Pour Marx, au fur et à mesure qu’on accumule du capital, le rendement du capital va finir par chuter. C’est la thèse de la baisse tendancielle du taux de profit. Et d’un point de vue strictement économique, le système allait s’effondrer tout seul. Je n’en suis pas si sûr, malheureusement. Ce que je démontre dans ce livre, c’est qu’en fait le rendement du capital peut se maintenir à un taux plus élevé que le taux de croissance et donc qu’il n’y a pas d’issue naturelle d’un point de vue économique. Par contre, d’un point de vue politique, l’on a une concentration du capital qui peut ne pas être accepté socialement. Après, tout dépend de voir si les citoyens se mobilisent ou se laissent convaincre qu’on ne peut rien y faire. C’est plus un problème de mobilisation politique…Vous avez participé à un débat avec l’anthropologue David Graeber à propos de la dette (2). Vous avez travaillé sur trois siècles, lui sur 5 000 ans, mais vous parvenez à d’identiques conclusions. À ce propos, vous semblez relativiser l’impact des révolutions technologiques sur la croissance ?
Mais 1 % de croissance demande déjà beaucoup d’innovations technologiques. Car 30 % sur 30 ans, cela veut dire 1/3 de l’économie, dont 1/3 des métiers et de l’activité humaine où il y aura eu des innovations ! Je pense qu’on peut maintenir ce taux à condition d’inventer des sources d’énergie plus propres. Par contre, parler de 5 % de croissance, c’est être en pleine science fiction. C’est quelque chose qu’on n’a jamais vu dans l’histoire, à part dans des phases de rattrapage historique, comme avec la Chine actuellement. Les Trente glorieuses ont tellement marqué l’imagination qu’on a fini par croire que ça pouvait être permanent, mais c’était une illusion. — Propos recueillis par Frank Tenaille
1. Il a tenté en vain de convaincre François Hollande d’adopter sa « révolution fiscale ». Cf. « Pour une révolution fiscale », co-écrit avec Emmanuel Saez et Camille Landais, Éd. du Seuil.

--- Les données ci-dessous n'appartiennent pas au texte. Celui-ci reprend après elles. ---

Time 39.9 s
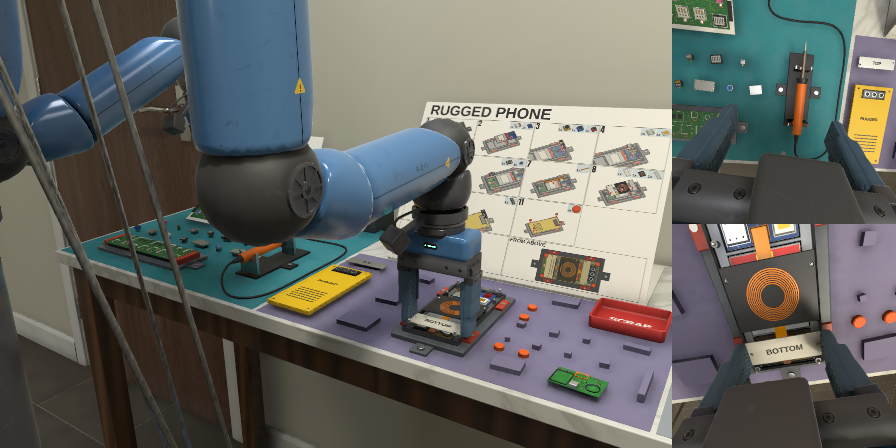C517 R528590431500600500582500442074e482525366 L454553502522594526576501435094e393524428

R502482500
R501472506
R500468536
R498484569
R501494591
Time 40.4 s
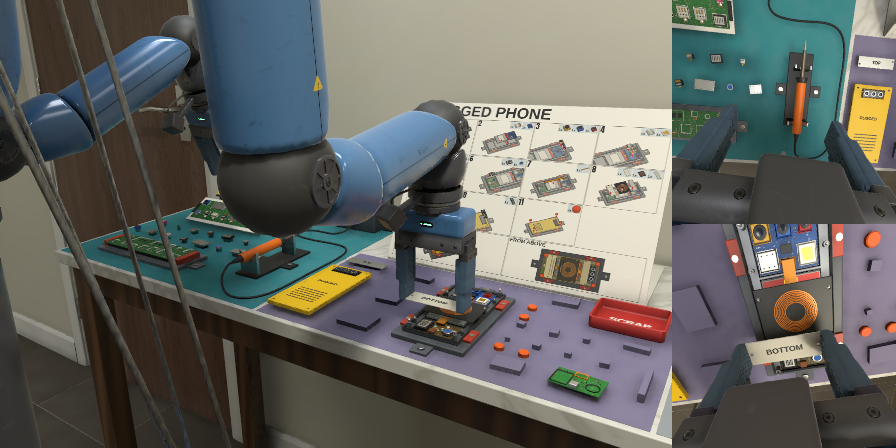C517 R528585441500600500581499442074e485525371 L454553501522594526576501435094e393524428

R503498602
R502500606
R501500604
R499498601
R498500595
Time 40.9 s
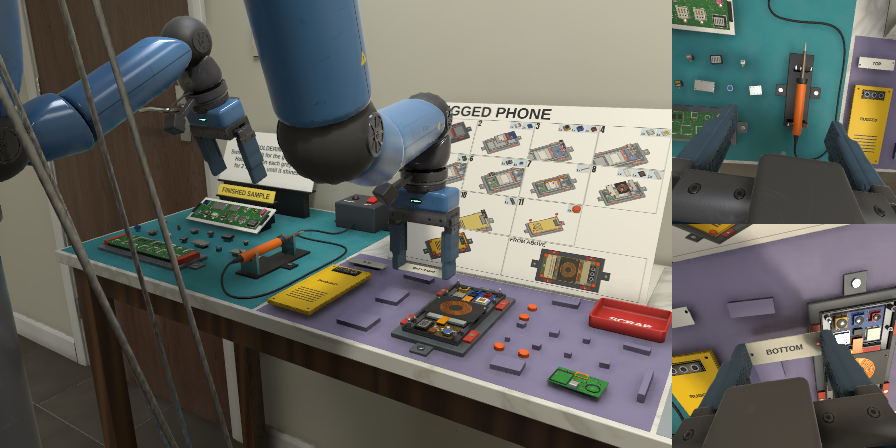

2. David Graeber, « La Dette, 5 000 ans d’histoire » (Éd. Les Liens qui libèrent). L’anthropologue américain y explique que l’histoire de la dette est un mécanisme inhérent à toute vie en société. Et que le fait que les hommes politiques et les banquiers n’aient pas tenu leurs promesses devrait nous autoriser à renégocier la dette.
Repères
Thomas Piketty, 42 ans, est directeur d’études à l’EHESS et professeur à l’École d’économie de Paris. Il est l’auteur de nombreux travaux historiques et théoriques qui lui ont valu, en 2013, le prix Yrjö Jahnsson décerné par la European Economic Association. Il a publié notamment « Les Hauts revenus en France au XXe siècle » (Éd. Grasset), « Pour une révolution fiscale » (Éd. du Seuil/La République des idées) avec Emmanuel Saez et Camille Landais (voir www.revolution-fiscale.fr) et « Peut-on sauver l’Europe ? » (Éd. Les Liens qui libèrent).